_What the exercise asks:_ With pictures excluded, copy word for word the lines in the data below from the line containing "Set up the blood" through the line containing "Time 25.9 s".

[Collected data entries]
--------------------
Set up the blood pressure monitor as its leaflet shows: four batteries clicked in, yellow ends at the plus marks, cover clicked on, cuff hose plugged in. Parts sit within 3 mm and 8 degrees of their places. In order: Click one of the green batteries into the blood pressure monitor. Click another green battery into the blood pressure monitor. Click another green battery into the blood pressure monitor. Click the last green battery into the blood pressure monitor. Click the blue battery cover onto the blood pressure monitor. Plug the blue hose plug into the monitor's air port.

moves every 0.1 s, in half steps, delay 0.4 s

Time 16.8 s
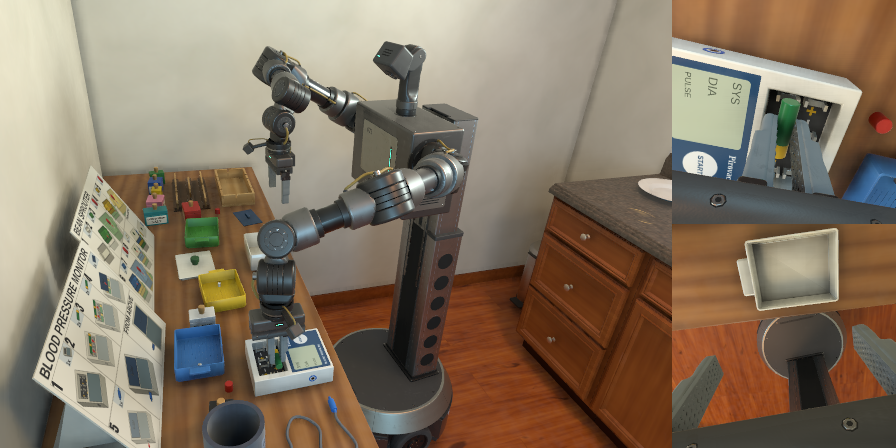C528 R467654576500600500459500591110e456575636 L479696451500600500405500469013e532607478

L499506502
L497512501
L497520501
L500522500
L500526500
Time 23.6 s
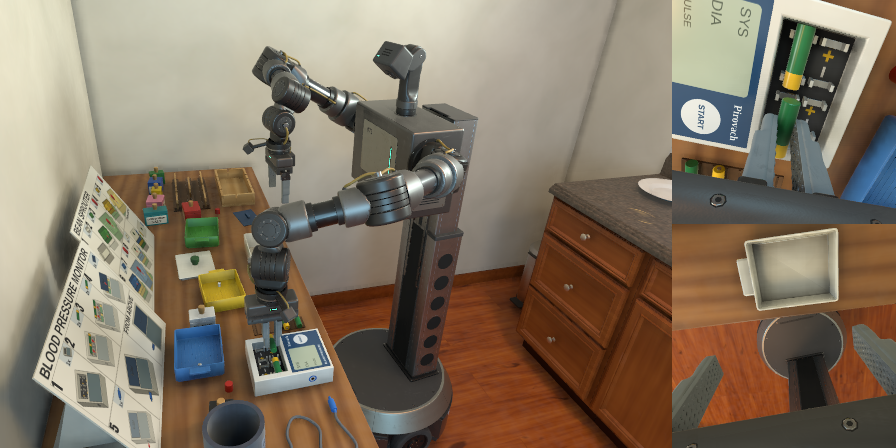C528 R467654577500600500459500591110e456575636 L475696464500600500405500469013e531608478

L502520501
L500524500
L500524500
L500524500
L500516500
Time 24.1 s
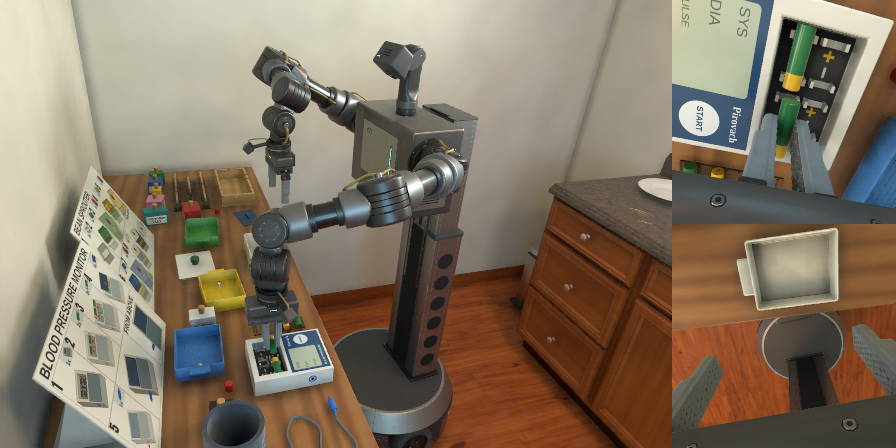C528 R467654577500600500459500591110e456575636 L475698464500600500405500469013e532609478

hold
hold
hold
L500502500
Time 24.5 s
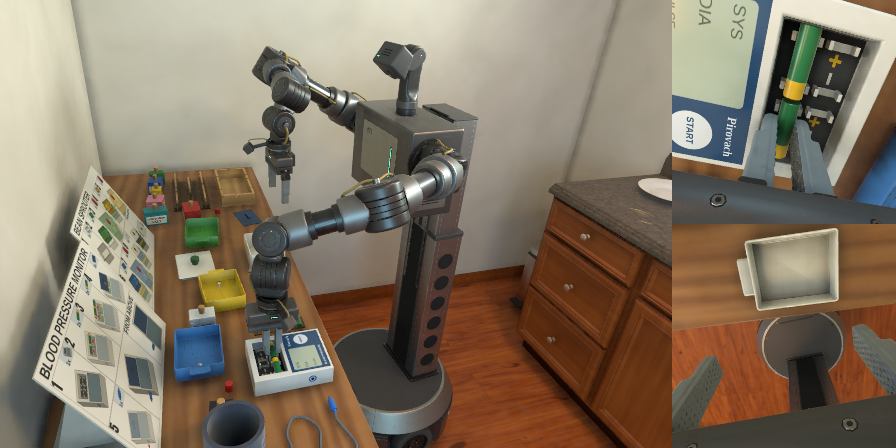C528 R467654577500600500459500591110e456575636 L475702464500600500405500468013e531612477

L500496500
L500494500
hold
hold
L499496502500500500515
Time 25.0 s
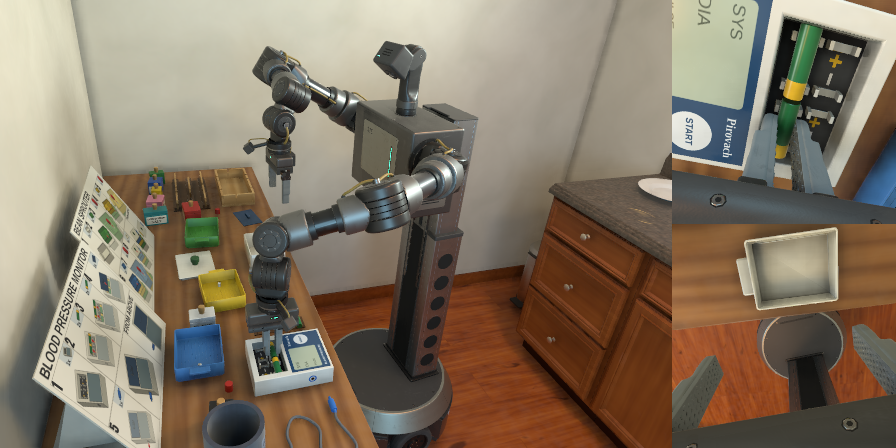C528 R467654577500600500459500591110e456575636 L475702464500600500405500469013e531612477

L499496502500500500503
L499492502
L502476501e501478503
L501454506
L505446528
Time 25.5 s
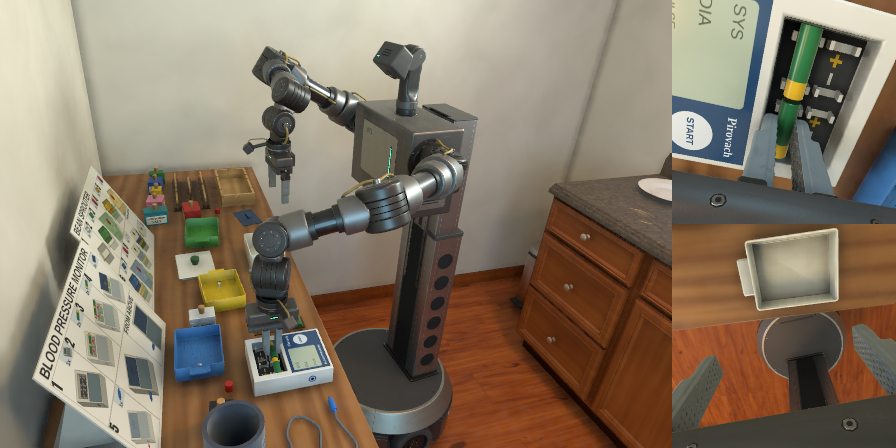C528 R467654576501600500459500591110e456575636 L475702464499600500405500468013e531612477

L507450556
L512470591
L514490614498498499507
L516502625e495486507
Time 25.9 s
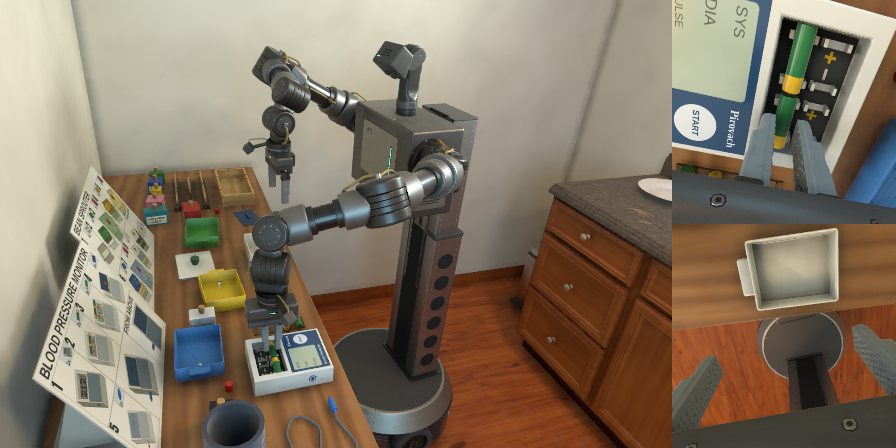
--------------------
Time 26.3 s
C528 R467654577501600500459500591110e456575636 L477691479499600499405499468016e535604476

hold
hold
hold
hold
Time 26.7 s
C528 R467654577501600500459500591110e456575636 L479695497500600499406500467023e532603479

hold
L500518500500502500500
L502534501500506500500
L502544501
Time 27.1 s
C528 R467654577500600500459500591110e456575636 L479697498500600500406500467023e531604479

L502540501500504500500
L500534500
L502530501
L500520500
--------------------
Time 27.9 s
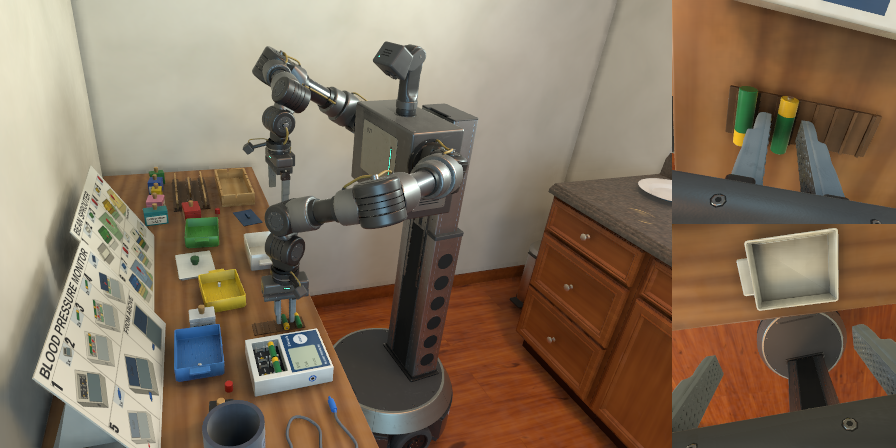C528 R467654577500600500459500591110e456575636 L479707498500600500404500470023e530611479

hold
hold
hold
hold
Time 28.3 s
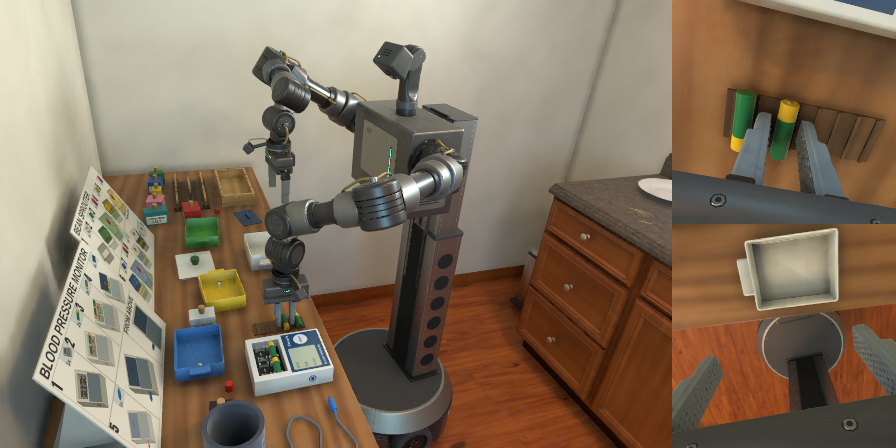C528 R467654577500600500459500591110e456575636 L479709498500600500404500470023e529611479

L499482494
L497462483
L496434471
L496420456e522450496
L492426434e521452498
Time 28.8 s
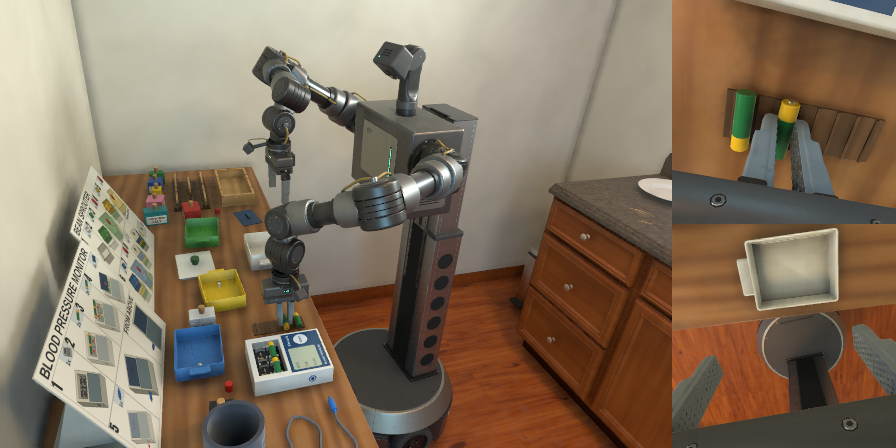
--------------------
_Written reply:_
Set up the blood pressure monitor as its leaflet shows: four batteries clicked in, yellow ends at the plus marks, cover clicked on, cuff hose plugged in. Parts sit within 3 mm and 8 degrees of their places. In order: Click one of the green batteries into the blood pressure monitor. Click another green battery into the blood pressure monitor. Click another green battery into the blood pressure monitor. Click the last green battery into the blood pressure monitor. Click the blue battery cover onto the blood pressure monitor. Plug the blue hose plug into the monitor's air port.

moves every 0.1 s, in half steps, delay 0.4 s

Time 16.8 s
C528 R467654576500600500459500591110e456575636 L479696451500600500405500469013e532607478

L499506502
L497512501
L497520501
L500522500
L500526500
Time 23.6 s
C528 R467654577500600500459500591110e456575636 L475696464500600500405500469013e531608478

L502520501
L500524500
L500524500
L500524500
L500516500
Time 24.1 s
C528 R467654577500600500459500591110e456575636 L475698464500600500405500469013e532609478

hold
hold
hold
L500502500
Time 24.5 s
C528 R467654577500600500459500591110e456575636 L475702464500600500405500468013e531612477

L500496500
L500494500
hold
hold
L499496502500500500515
Time 25.0 s
C528 R467654577500600500459500591110e456575636 L475702464500600500405500469013e531612477

L499496502500500500503
L499492502
L502476501e501478503
L501454506
L505446528
Time 25.5 s
C528 R467654576501600500459500591110e456575636 L475702464499600500405500468013e531612477

L507450556
L512470591
L514490614498498499507
L516502625e495486507
Time 25.9 s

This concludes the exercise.